On quiet summer afternoons, before my father left for work at the kitchen where he was a cook, the house filled with the odor of incense and the buzzing of a stray housefly. Dad spent long afternoons puttering in his greenhouse, filled with orchids, rare ferns, a tank with terrapin turtles, and the sound of hundreds of tiny frogs. The moist air and pools of water attracted the frogs from the forest. After he finished work in his greenhouse, my father stretched out on the mossy stone behind our house to stare at the sky.
     My father talked about his flying dream. He didn’t want to fly in an airplane, but he wanted his body to sail in the air just above the top of the trees. “This is the big dream, isn’t it?” he said, “to just float.” One day he decided to build a body suit from the plastic gallon water bags we used to haul water from the river. He would fill them with a lighter-than-air gas, and then he would be able to fly. “I’ll just soar into the sky,” he said.
     He began to research gas. He found he could create hydrogen by passing a current through water and separating the single oxygen atom from the two hydrogen atoms. Although helium would seem to be the safe choice, my father didn’t know how to make helium. After constructing an elaborate mechanism he managed to fill a jug with hydrogen. But, he was unhappy with the result. The hydrogen could barely lift the balloon. He was afraid, too, of repeating the Hindenburg, which had been a hydrogen blimp. He imagined himself falling out of the sky on fire.

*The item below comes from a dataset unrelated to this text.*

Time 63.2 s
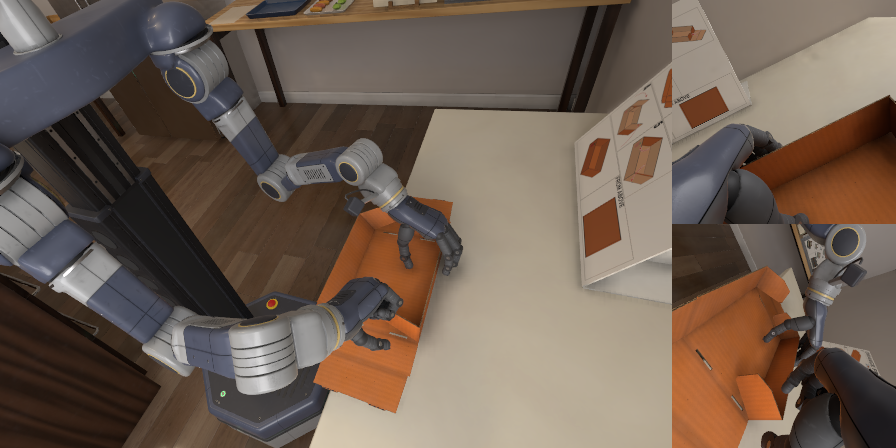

     He learned, though, that bilious cows emit a steady supply of the methane, another lighter-than-air-gas. He began to talk about hooking up a pipe to the cows in the field next-door and filling sacks full of methane. The farmer wouldn’t let him. Lying on his rock dreaming the next afternoon, my father thought about the frogs that filled his greenhouse. He would use them to fill his bags. Like cows, frogs emit gas. They discharge methane in frog burps. Only frog methane wouldn’t smell. “I will create,” Dad told me, “a ribbit powered float.”

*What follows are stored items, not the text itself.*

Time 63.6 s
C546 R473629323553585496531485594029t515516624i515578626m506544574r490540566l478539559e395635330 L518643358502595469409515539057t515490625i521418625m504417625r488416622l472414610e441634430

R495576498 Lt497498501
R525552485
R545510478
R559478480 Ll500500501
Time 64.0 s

     He captured the frogs and hooked straws and tiny bags to their bodies. For a week the frogs hopped around and then one morning, the frogs all floated to the ceiling attached to tiny lighter than air bags. My father removed the bags, tied them off and stuffed the bags into his suit. Within a month, his suit was floating on the ceiling.
     In the morning, he drank his coffee. He walked out into the already warm air. The sky was a blue dome over us. He patted me on my head, and then put on his suit. He didn’t ask me to fly with him, and even if he had, I didn’t want to intrude. He strapped it on, and then my father was floating like a balloon. “I’m almost flying,” he said. “Untie me.”
     I untied the length of rope. He floated above the trees. He was laughing and crying. “This is flight!” He soared into the blue sky.